Ahora piensa: «Siempre supiste que estaban haciendo una pregunta errónea, aun antes de la llamada de Mike, sabes también cual era la pregunta correcta. De dónde sacas las ideas, no: por qué sacas ideas de alguna parte. Había un pasadizo, sí, pero no era la versión freudiana ni jungiana del subconsciente lo que salía por allí; no había tal red de alcantarillados de la mente ni cavernas subterráneas llenas de Morlocks que esperaban existir. En el otro extremo del pasadizo no había nada, salvo Derry. Sólo Derry. Y…».

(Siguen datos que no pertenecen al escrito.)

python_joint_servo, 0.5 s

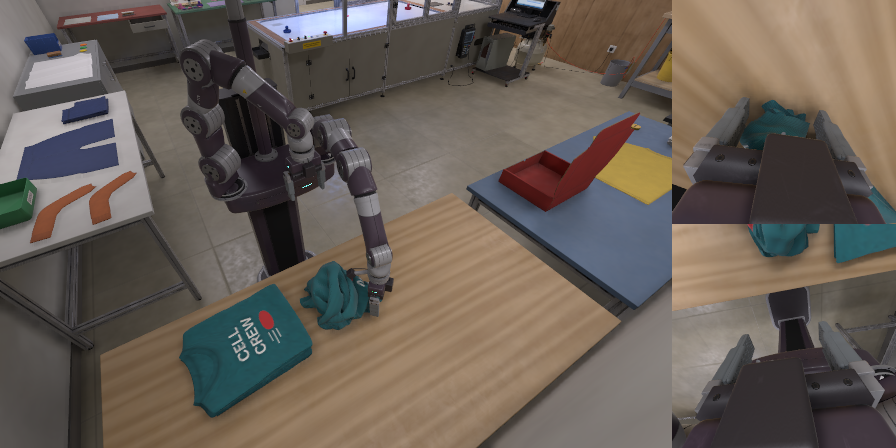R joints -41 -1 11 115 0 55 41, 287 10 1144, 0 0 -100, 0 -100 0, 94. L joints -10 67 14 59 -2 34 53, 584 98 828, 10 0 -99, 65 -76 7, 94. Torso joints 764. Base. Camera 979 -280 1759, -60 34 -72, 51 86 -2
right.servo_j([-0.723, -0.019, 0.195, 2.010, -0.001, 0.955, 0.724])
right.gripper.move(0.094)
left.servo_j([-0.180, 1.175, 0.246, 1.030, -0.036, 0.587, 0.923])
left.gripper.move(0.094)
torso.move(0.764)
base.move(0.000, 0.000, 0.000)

… ¿Y quién camina, trip-trap, por mi puente?
De pronto se incorpora y esta vez es su codo el que se desmanda: se hunde profundamente, por un instante, en el costado de su gordo compañero de asiento.
—Cuidado, amigo —dice el gordo—. No hay espacio, ¿entiende?
—Usted deje de clavarme el suyo y yo d-d-dejaré de c-c-clavarle el mío.
El gordo le echa una mirada agria, incrédula, al estilo de-qué-diablos-me-está-hablando. Bill se limita a mirarlo hasta que el otro aparta los ojos, murmurando.
¿Quién está allí?
¿Quién camina, trip-trap, sobre mi puente?
Mira otra vez por la ventanilla y piensa. Hemos salido pitando.
Le arden los brazos y la nuca. Acaba con el resto de su cóctel de un solo trago. Otra de esas grandes luces acaba de encenderse.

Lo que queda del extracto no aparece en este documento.